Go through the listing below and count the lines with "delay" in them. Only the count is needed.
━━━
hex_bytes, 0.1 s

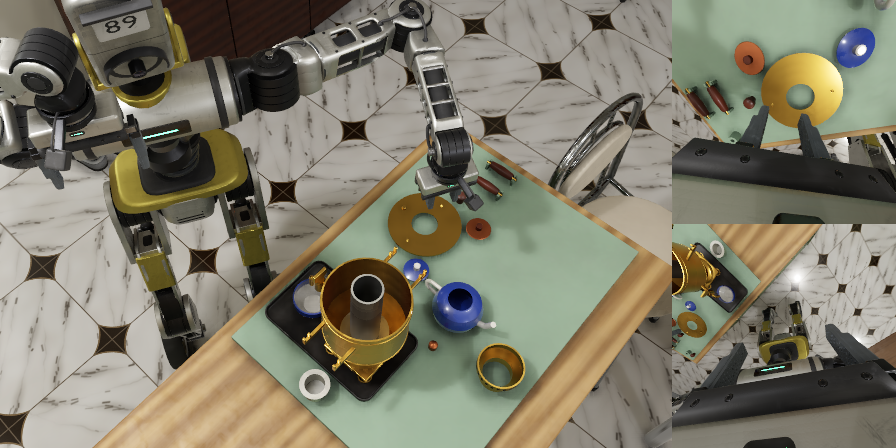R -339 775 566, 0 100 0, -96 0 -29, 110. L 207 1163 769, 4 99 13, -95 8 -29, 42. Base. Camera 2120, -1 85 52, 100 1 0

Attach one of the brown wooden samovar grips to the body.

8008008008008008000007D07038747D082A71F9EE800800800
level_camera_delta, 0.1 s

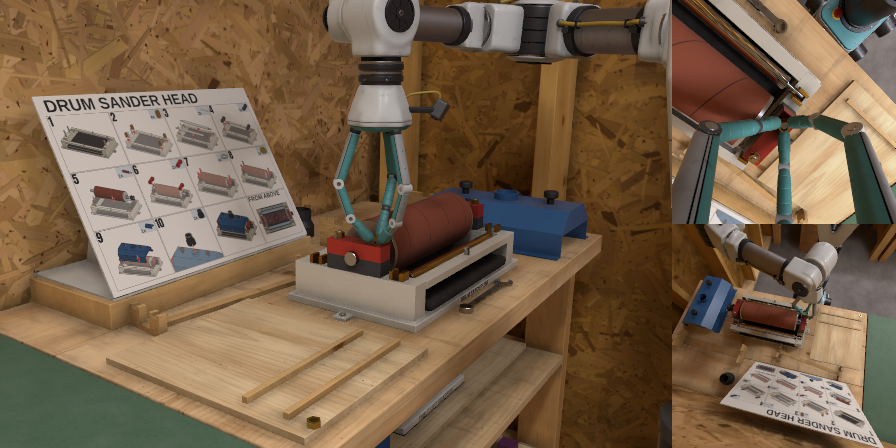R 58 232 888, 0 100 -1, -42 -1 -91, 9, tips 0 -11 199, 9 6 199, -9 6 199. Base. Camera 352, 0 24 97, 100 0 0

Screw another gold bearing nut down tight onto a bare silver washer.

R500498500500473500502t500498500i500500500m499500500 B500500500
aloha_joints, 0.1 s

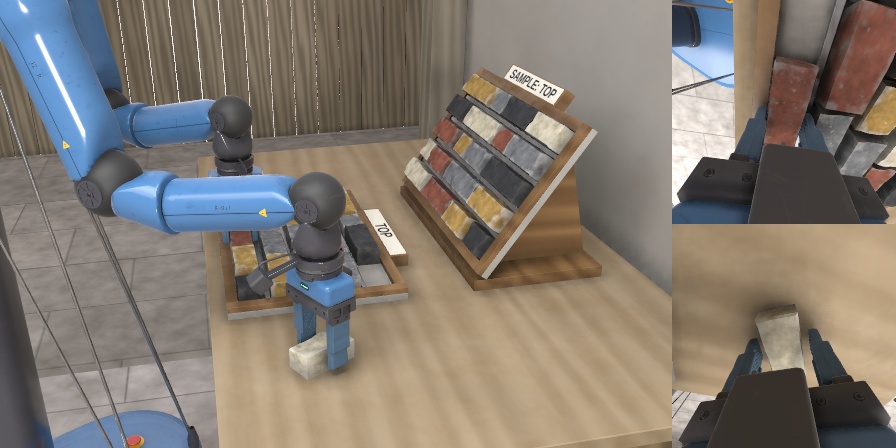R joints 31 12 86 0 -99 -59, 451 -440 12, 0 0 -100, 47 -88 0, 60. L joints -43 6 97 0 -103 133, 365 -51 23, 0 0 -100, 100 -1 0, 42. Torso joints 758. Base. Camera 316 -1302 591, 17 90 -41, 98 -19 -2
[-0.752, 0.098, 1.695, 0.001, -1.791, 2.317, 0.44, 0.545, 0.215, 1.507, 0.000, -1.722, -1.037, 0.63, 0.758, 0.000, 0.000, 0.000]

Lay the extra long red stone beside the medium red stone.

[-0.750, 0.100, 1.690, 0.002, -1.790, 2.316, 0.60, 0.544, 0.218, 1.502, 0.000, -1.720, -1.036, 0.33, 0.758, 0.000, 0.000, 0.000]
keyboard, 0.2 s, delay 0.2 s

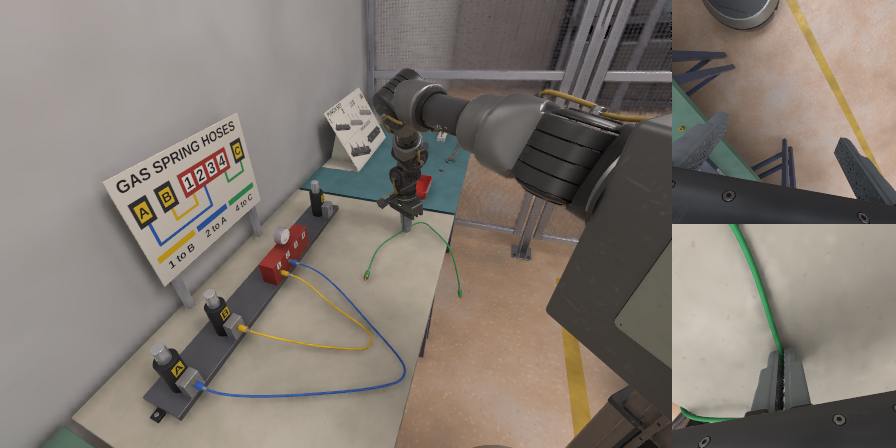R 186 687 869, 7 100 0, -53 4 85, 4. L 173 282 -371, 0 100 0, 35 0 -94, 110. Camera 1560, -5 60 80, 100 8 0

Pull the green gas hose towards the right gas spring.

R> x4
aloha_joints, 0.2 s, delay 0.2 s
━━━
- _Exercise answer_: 2